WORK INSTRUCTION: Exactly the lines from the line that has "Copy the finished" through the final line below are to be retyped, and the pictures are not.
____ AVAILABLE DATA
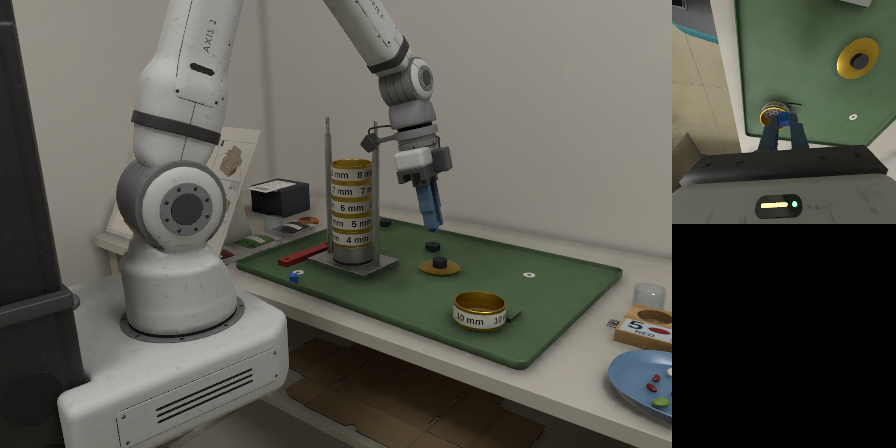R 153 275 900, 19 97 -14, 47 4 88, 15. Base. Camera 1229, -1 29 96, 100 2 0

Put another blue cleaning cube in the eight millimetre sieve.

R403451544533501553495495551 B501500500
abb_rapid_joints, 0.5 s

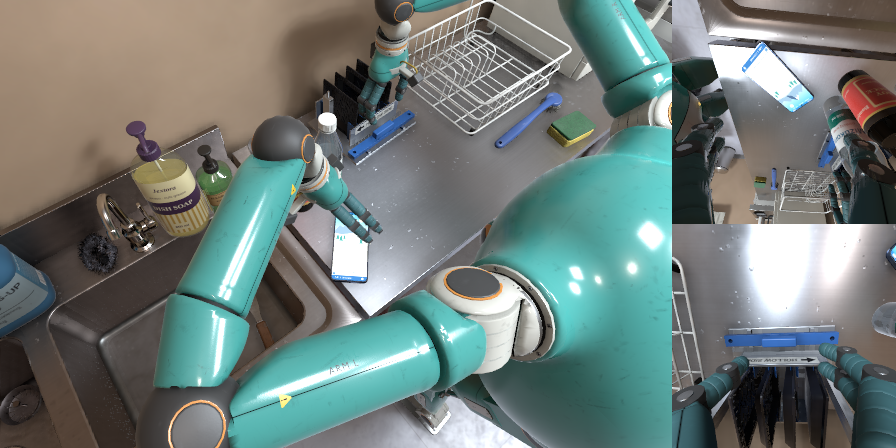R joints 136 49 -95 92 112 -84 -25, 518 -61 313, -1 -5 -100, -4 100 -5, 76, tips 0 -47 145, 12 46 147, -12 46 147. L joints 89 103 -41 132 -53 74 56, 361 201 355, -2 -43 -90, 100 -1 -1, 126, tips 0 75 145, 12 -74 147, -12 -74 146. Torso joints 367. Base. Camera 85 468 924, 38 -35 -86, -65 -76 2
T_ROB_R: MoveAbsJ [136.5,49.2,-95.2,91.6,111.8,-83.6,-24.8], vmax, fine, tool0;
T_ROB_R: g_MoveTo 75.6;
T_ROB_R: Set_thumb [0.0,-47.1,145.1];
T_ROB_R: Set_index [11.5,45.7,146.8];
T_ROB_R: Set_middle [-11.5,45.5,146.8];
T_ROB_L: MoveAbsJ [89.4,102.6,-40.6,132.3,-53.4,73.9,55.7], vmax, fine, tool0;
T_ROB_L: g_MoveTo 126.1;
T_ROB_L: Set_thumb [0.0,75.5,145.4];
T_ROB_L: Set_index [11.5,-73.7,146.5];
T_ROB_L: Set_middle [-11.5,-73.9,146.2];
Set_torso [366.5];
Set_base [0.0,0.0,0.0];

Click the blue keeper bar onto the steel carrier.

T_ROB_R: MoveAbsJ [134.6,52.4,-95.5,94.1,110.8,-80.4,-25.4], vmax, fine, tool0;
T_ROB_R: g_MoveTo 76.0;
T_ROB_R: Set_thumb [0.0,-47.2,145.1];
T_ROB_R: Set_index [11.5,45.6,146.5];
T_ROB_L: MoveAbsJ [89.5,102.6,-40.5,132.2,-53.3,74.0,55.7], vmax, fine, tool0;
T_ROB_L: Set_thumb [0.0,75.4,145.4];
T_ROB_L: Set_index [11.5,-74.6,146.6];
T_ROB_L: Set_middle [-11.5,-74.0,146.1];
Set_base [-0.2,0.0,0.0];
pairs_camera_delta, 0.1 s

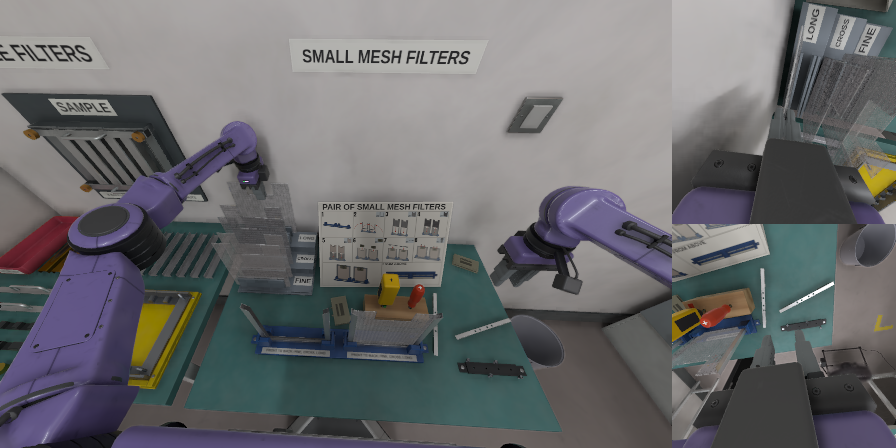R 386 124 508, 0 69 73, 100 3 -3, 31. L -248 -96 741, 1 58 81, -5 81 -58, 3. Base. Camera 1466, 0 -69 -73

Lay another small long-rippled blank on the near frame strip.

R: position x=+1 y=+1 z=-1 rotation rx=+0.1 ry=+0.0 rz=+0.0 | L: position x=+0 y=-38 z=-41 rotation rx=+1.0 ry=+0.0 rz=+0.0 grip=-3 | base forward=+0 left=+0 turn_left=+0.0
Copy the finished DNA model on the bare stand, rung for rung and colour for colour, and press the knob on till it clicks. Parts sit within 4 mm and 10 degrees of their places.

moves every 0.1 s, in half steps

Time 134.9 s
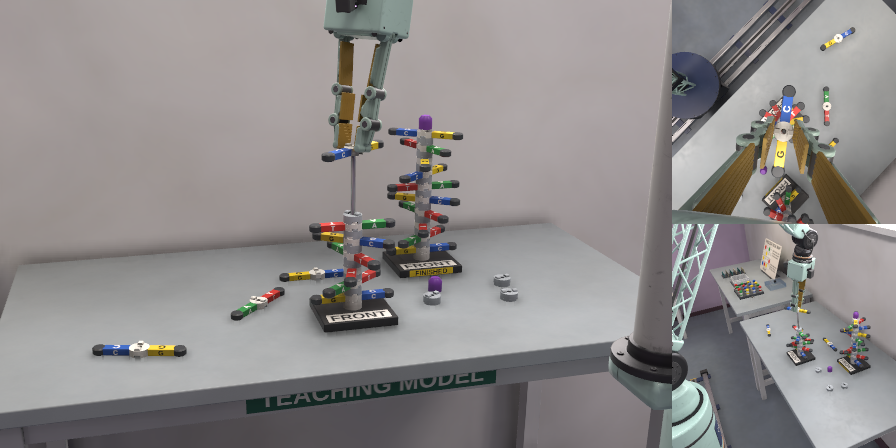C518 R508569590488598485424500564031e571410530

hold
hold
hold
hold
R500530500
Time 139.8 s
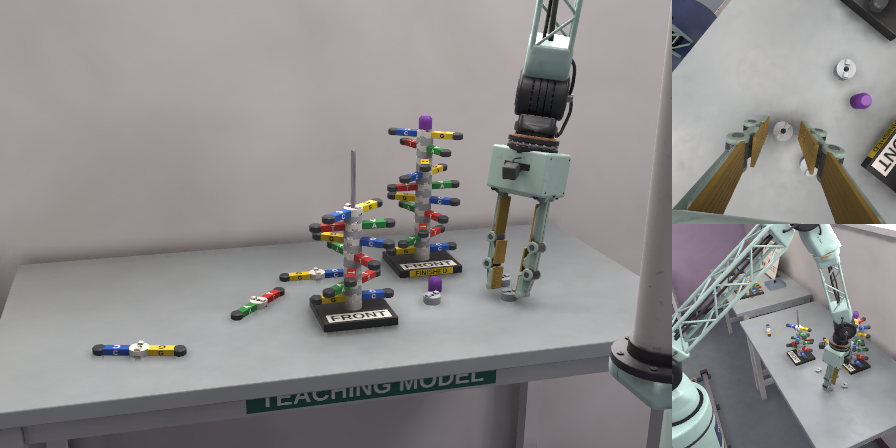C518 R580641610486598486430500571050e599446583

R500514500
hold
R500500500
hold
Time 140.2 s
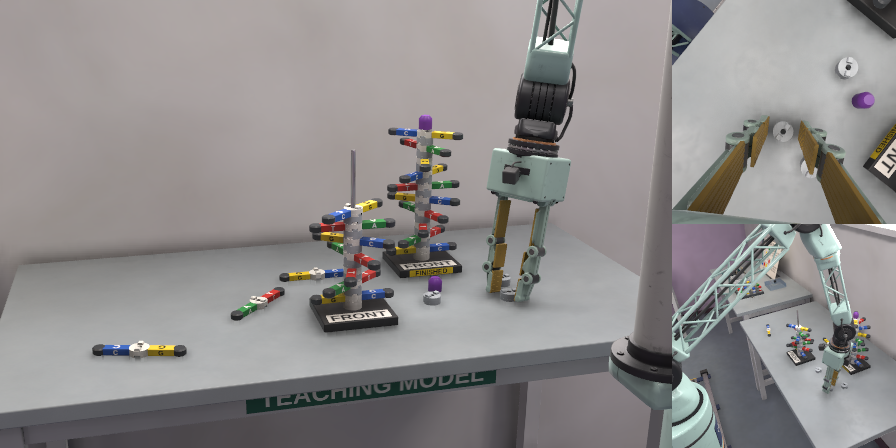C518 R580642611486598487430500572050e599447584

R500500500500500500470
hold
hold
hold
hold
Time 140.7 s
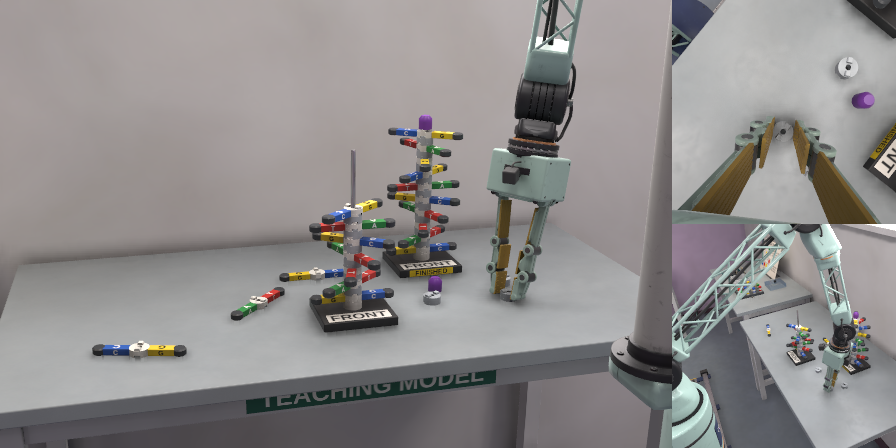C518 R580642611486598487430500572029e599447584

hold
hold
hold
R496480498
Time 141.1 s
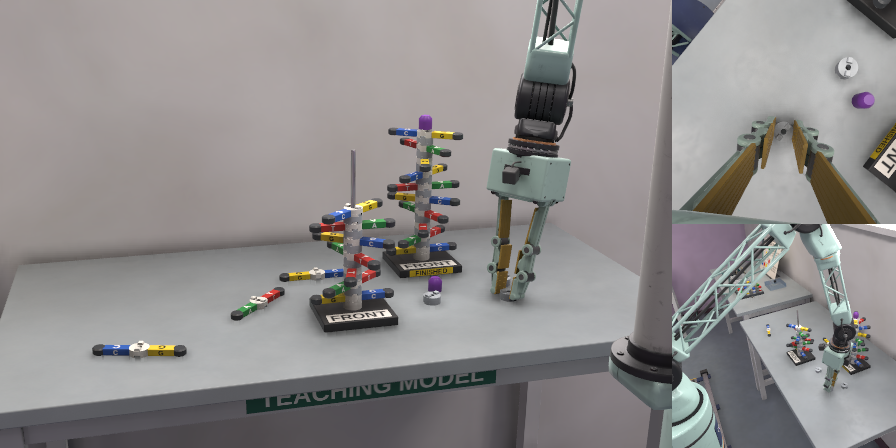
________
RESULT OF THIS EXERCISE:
Copy the finished DNA model on the bare stand, rung for rung and colour for colour, and press the knob on till it clicks. Parts sit within 4 mm and 10 degrees of their places.

moves every 0.1 s, in half steps

Time 134.9 s
C518 R508569590488598485424500564031e571410530

hold
hold
hold
hold
R500530500
Time 139.8 s
C518 R580641610486598486430500571050e599446583

R500514500
hold
R500500500
hold
Time 140.2 s
C518 R580642611486598487430500572050e599447584

R500500500500500500470
hold
hold
hold
hold
Time 140.7 s
C518 R580642611486598487430500572029e599447584

hold
hold
hold
R496480498
Time 141.1 s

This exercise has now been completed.